I thought, from your earlier comment, that you didn’t want to get dragged in to another argument on global warming? But I can oblige, if you wish. We don’t have global records that I would rely on in any degree further back than about 70 years ago (number of weather stations in Central Africa, in 1850?), so we can’t say for sure whether this is new. Even then, Phil Jones reported in his BBC interview that there were periods both in the early part of the 20th century and the later part of the 19th that matched the rate of the modern rise.
We do have local records for some places though, and these make clear that the present changes are *not* unprecedented, either in speed or magnitude. The Central England Temperature series from about 1680 to 1733 showed a rise that was longer and larger than the modern one, peaking only a fraction of a degree below the modern peak. On a local scale, which is all anybody sees anyway, changes *such as we have seen so far* are not new. (Whether the future change will be is another question. The *predictions* are far outside of recent historical bounds.)
Going further back, the Mayans collapsed when the rains failed, the southern Sahara was wet and green up until about 5400 years ago, the Holocene optimum about 8000 years ago is generally reckoned to have been warmer than the present, the Bond interstadials such as the Minoan warm period, the Roman warm period, and the Medieval warm period recur throughout history – and are correlated with the rise and fall of civilisations. (Rising when it warms and falling as it cools, of course.) These civilisations have all faced dramatic effects from climate change.

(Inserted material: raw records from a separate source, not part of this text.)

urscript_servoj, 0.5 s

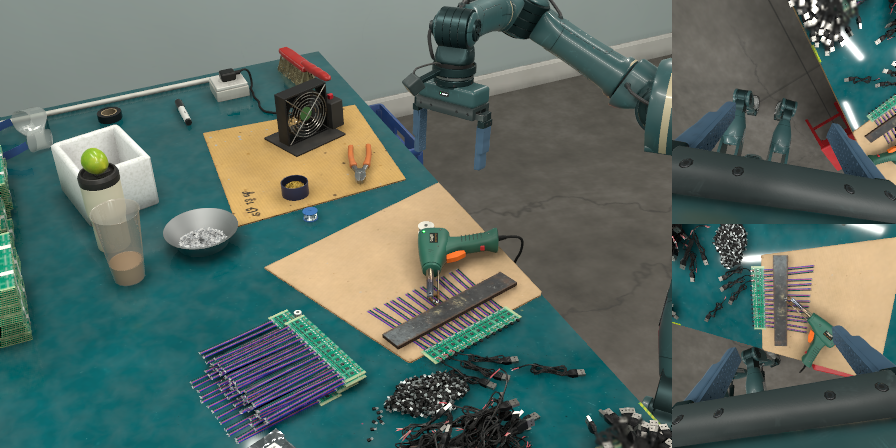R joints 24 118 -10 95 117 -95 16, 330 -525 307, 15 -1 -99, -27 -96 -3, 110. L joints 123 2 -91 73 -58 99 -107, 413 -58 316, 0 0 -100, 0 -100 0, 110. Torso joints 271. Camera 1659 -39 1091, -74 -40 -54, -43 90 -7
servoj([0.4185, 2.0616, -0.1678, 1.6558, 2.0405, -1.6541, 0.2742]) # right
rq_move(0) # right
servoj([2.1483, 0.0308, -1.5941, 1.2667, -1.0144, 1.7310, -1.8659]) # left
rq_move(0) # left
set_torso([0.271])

Defining production as “the making of something” misses the essential economic feature, concentrating on an accidental one. I can ‘make’ garbage. I can ‘make’ CO2. I can ‘make’ toxic waste. These don’t count as economic production, though, because they’re undesired – it is the fact that people *want* the goods being made that makes it “production”. Likewise there are services people provide that don’t involve the manufacture of something tangible. From an economic point of view, these are traded and considered comparable to physical goods, there is a market in them, we expend resources on performing them. Indeed, taking in raw materials and simply *rearranging* them to produce something useful is the performance of a service – the boundary is somewhat fuzzy. The essential feature that defines their role in the economy is that they are desired. That they are physical rather than intangible makes no more difference to the economics than if they are painted white or red.

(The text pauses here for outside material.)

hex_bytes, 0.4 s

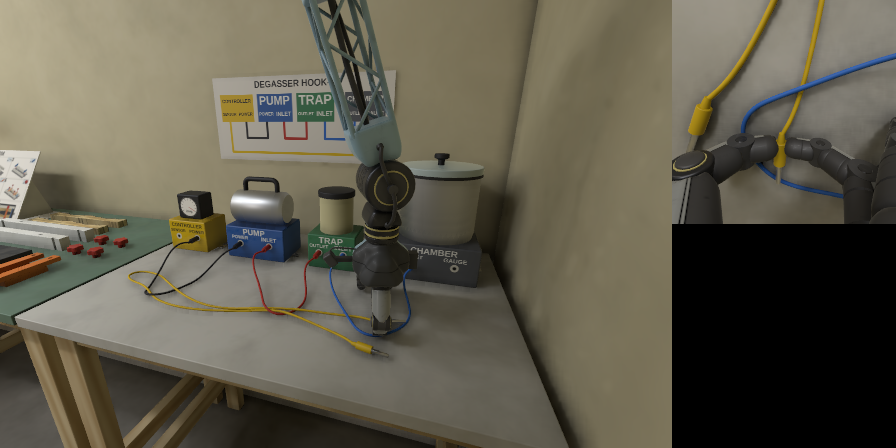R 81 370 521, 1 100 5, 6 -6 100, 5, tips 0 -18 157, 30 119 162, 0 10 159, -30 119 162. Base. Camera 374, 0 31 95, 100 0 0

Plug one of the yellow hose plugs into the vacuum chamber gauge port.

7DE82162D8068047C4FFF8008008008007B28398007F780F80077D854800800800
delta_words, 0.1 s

Likewise, with “using up” resources one has to be careful about how it is phrased. For material goods, the material of which they are made does not disappear when we are done with them. The resource one is talking about is often to do with their *arrangement* – concentrated or diluted, part of a working mechanism or a broken one.
You say that if the rains don’t fall, the farm doesn’t grow, and basic needs don’t get met. But that depends, does it not, on whether you have water storage dams, and irrigation, and water well extraction, and desalination? Sometimes the rains don’t fall. How do you want to deal with it? You can build a dam, and flood this valley and all the wildlife it contains. Or you can build it further away, at greater cost and inconvenience, but causing less damage. Or you can have your crops and animals die every few years, when the drought comes round again. Meeting basic needs says you build a dam – and if the more damaging one is the only one you can afford, then you build that. Environmental protection says you build it to suit the wildlife rather than yourself.
It’s not so simple, of course, but I can’t fit everything into a blog comment. I hope you’ll understand if I’m not being precise.